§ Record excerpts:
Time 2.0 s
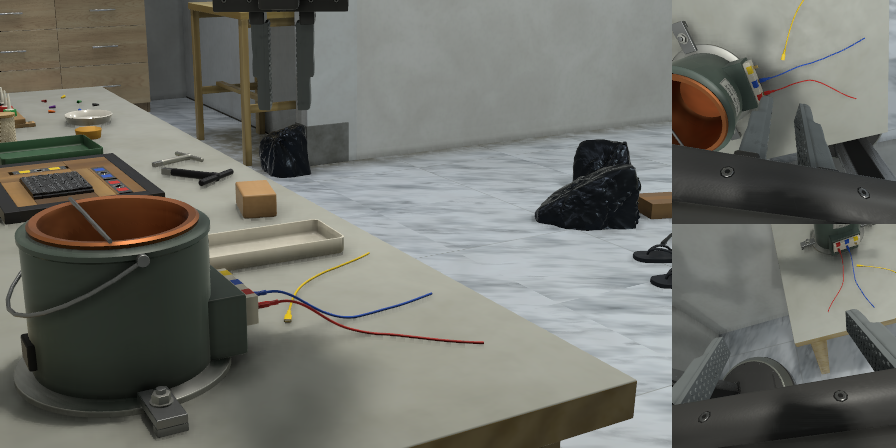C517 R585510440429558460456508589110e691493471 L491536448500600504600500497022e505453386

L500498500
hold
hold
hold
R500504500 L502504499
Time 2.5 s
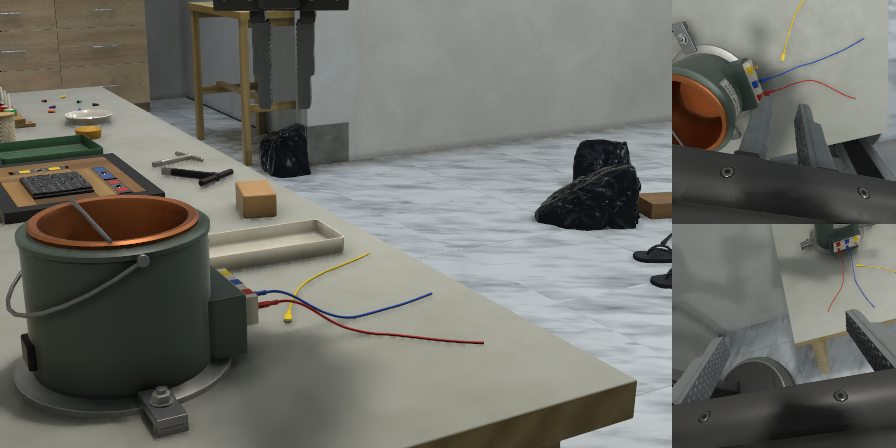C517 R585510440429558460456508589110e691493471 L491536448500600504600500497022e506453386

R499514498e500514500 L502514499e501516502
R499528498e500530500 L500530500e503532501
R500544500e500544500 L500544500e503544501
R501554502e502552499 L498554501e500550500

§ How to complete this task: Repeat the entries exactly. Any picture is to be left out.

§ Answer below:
Time 2.0 s
C517 R585510440429558460456508589110e691493471 L491536448500600504600500497022e505453386

L500498500
hold
hold
hold
R500504500 L502504499
Time 2.5 s
C517 R585510440429558460456508589110e691493471 L491536448500600504600500497022e506453386

R499514498e500514500 L502514499e501516502
R499528498e500530500 L500530500e503532501
R500544500e500544500 L500544500e503544501
R501554502e502552499 L498554501e500550500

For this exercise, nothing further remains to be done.